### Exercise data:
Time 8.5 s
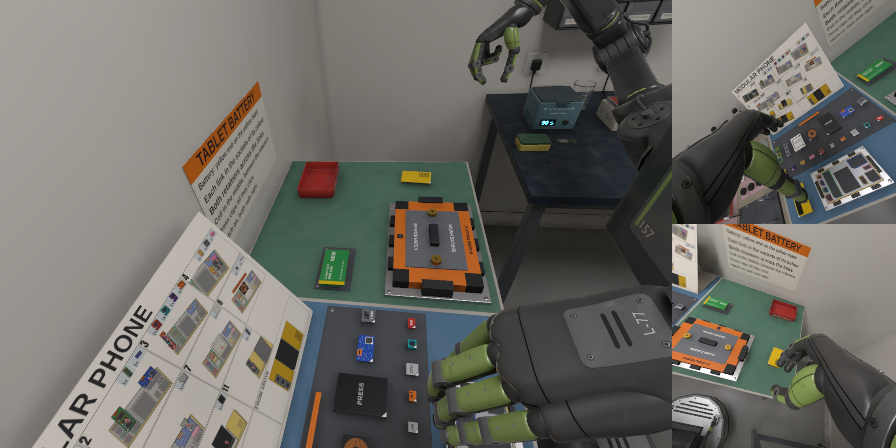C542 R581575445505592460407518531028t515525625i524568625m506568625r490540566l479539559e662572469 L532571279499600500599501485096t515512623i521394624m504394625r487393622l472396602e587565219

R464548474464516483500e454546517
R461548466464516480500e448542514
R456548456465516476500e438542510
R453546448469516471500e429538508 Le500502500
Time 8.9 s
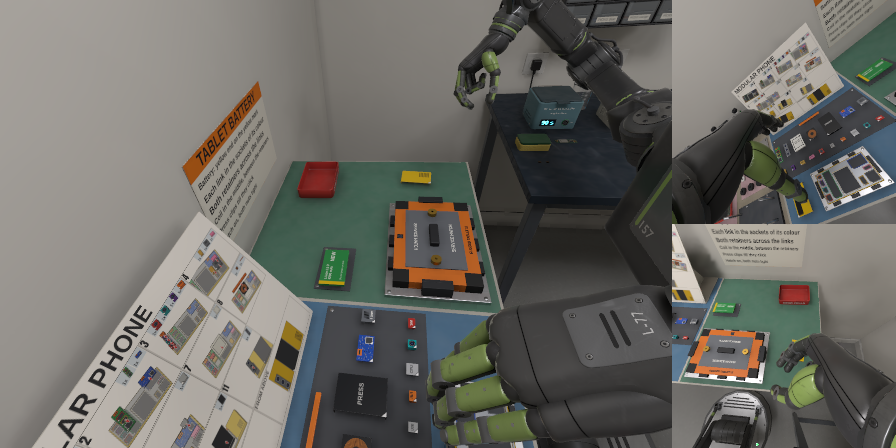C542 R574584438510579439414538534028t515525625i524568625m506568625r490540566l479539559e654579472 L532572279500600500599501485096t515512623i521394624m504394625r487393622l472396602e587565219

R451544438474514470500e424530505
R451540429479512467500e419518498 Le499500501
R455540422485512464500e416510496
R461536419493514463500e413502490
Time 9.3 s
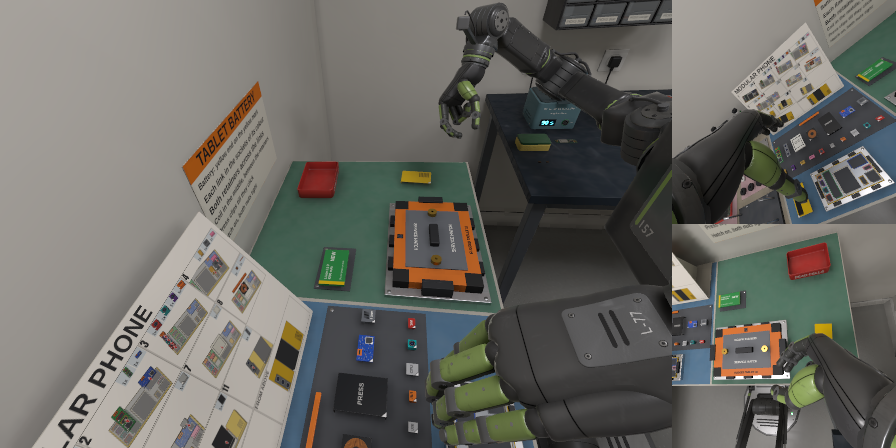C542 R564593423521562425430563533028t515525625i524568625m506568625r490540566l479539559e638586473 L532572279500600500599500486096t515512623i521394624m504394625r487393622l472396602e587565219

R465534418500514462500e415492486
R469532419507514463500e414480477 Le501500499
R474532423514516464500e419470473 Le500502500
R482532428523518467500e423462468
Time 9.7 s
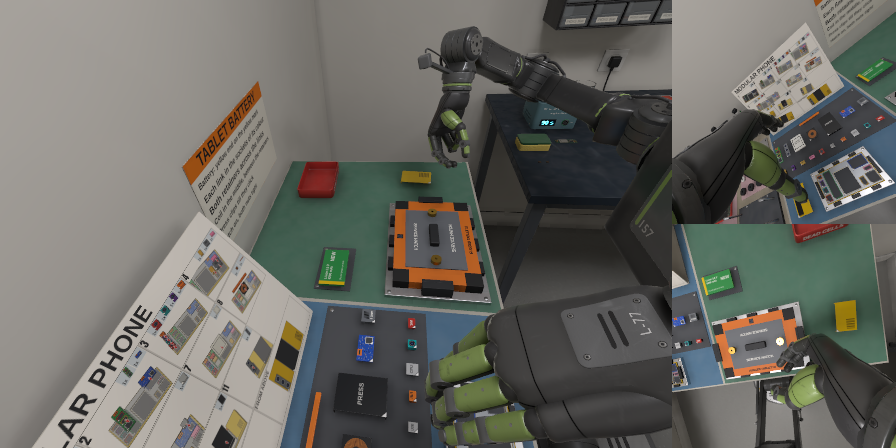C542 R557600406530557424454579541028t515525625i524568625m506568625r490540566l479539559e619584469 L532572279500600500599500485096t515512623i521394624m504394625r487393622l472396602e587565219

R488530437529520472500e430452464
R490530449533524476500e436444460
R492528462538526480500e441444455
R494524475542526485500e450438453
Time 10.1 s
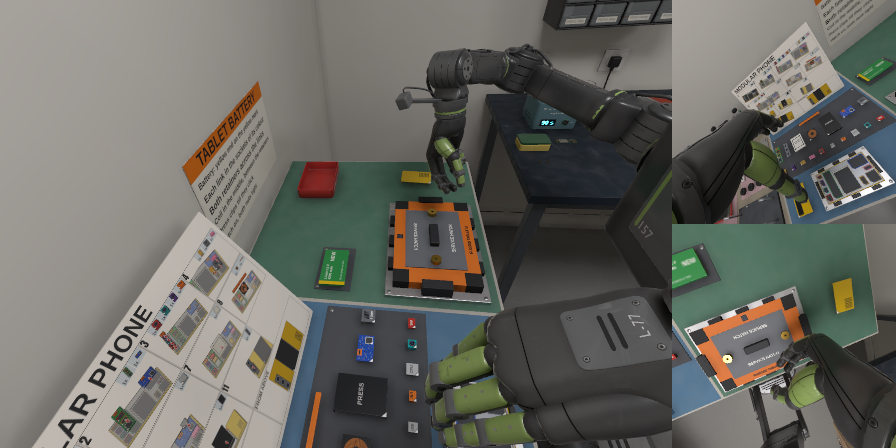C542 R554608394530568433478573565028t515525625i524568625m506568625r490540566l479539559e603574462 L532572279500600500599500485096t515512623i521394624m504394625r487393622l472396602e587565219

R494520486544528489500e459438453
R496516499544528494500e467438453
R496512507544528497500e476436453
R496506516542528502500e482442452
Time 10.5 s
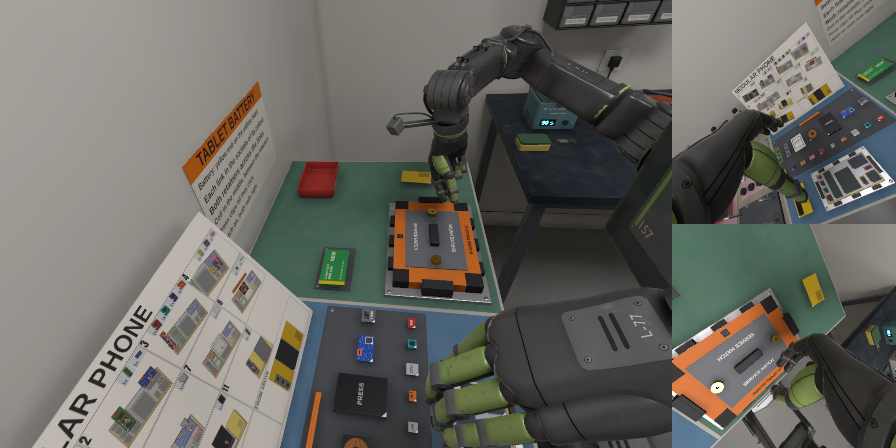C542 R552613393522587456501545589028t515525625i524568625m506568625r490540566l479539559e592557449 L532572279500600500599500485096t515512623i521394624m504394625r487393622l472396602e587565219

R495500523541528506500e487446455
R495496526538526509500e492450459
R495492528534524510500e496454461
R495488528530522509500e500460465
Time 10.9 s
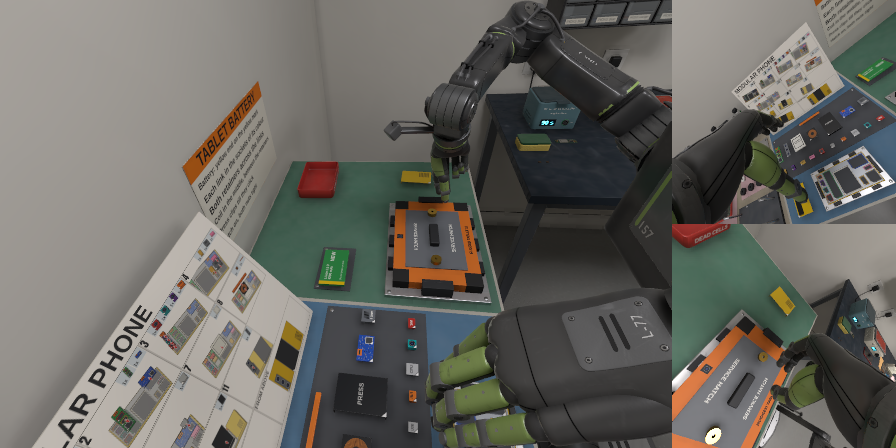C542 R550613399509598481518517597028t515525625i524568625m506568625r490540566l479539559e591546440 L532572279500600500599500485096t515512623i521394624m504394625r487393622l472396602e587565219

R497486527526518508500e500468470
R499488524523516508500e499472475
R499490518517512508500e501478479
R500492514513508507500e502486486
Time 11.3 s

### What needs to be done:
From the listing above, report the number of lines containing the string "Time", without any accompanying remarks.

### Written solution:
8